点は推定で得たMCMCサンプルの中央値で、エラーバーは95%ベイズ信頼区間です。一見、男女差はあまりなさそうです。高年齢のほうがテキトーに回答する割合がアップする傾向があると解釈できます。ただし、エラーバーは大きくなっています。また、19歳と30歳・40歳・50歳・60歳の前後一歳の値も比較的大きくなっています。なかなか興味深いです。


Stanコードは以下です。

  • 2行目: 年齢の数です。今回は0~75の76になります。
  • 3行目: 各年齢における人口です。
  • 4~6行目: テキトーに回答する年齢の数です。Fromの年齢のインデックスからToの年齢のインデックスへ流出があると考えます。このデータをR側で作っておくと、20~23行目のようにシンプルに記述できます。
  • 10行目: 各年齢における真の構成比率です。合計すると1なのでsimplexで宣言しています。
  • 11行目: qに対して2階階差のマルコフ場モデルを使って滑らかさを仮定します。その滑らかさを決めるパラメータです。
  • 28行目: マルコフ場モデルです。状態空間モデルと式の形は同じです(この記事岩波DS1を参照)。75歳のqは75歳以上も含んでいるのでそこは避けて滑らかさを仮定する必要があります。そこでq[A]はこの式から意図的に外してあります。
  • 12~14行目: r[j]From[j]の年齢の人のうち、テキトーに回答する割合です。
  • 26~27行目: rには正規分布を仮定し、mu_rs_rはデータから推定します。すなわち階層ベイズになっています。rは[0,1]の範囲の値をとるパラメータであるため、27行目は切断正規分布になっています。切断正規分布がパラメータを含む場合は、正規化の部分の尤度を考慮する必要があります(Stanのマニュアルの「6. Regression Models」の章のTruncated Priorsの節を参照)。ここでは-log(Phi((1-mu_r)/s_r) - Phi((0-mu_r)/s_r))の分の尤度を加える必要があります。これをStanの関数で少しだけ安定な形に書き直したものが28行目です。なお、rに関してはじめは、真の年齢から-2歳で答える割合、-1歳で答える割合、+1歳で答える割合、+2歳で答える割合の4種類だけ考えて、どの年代でも共通のパラメータにしていたのですが、このデータでは明らかに18歳未満がそれ以上と異なる挙動なのでうまくいきませんでした。見た目では明らかな挙動の変化がないような他の国のデータでも試してみましたが、やはり階層ベイズにして柔らかく仮定しないとうまくいきませんでした。
  • 18行目: muは流出を含めたあとの構成比率です。合計すると1になっています。
  • 29行目: このmuをパラメータとした多項分布で各年齢における人口データYが生成されると考えました。なお、Stanの多項分布は確率だけ指定すればよくて、合計の試行数はデータから自動的に算出されます。

実行するRコードは以下です。

  • 3~5行目: 13・15行目でStanのJFromToに流出元と流出先の年齢のインデックスを渡すために、ここでそのデータを作成しています。キリの良い数字は0歳から75歳までの5歳刻みです。

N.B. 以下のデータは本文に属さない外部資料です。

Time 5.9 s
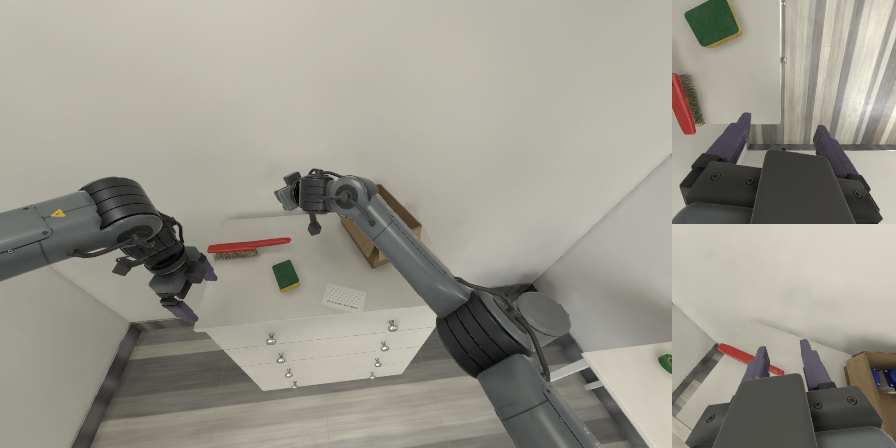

今回はキリの良い数字からその他の数字への流出は無視しました。また、最も近いキリのよい数字に回答することだけを考慮しました。すなわち、12歳からは10歳への流出だけ、13歳は15歳への流出だけを考慮しました。このあたりは変更の余地はあると思います。

計算時間はSurface Pro 3 (Core i5)で1chainあたり200秒ぐらいでした。バッチリ収束しました。

  • 追記

人口ピラミッドの描き方はこちらを参考にしました。

*1:厳密には、モデルが正しいと仮定した場合の、真の。